Aman Barot, Shankar Bhamidi, Souvik Dhara
With the increasing relevance of large networks in important areas such as the study of contact networks for spread of disease, or social networks for their impact on geopolitics, it has become necessary to study machine learning tools that are scalable to very large networks, often containing millions of nodes. One major class of such scalable algorithms is known as network representation learning or network embedding. These algorithms try to learn representations of network functionals (e.g.~nodes) by first running multiple random walks and then using the number of co-occurrences of each pair of nodes in observed random walk segments to obtain a low-dimensional representation of nodes on some Euclidean space.

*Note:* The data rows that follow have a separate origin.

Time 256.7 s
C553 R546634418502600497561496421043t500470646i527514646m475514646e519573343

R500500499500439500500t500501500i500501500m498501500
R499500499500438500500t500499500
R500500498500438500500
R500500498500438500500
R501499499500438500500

The aim of this paper is to rigorously understand the performance of two major algorithms, DeepWalk and node2vec, in recovering communities for canonical network models with ground truth communities. Depending on the sparsity of the graph, we find the length of the random walk segments required such that the corresponding observed co-occurrence window is able to perform almost exact recovery of the underlying community assignments. We prove that, given some fixed co-occurrence window, node2vec using random walks with a low non-backtracking probability can succeed for much sparser networks compared to DeepWalk using simple random walks. Moreover, if the sparsity parameter is low, we provide evidence that these algorithms might not succeed in almost exact recovery. The analysis requires developing general tools for path counting on random networks having an underlying low-rank structure, which are of independent interest.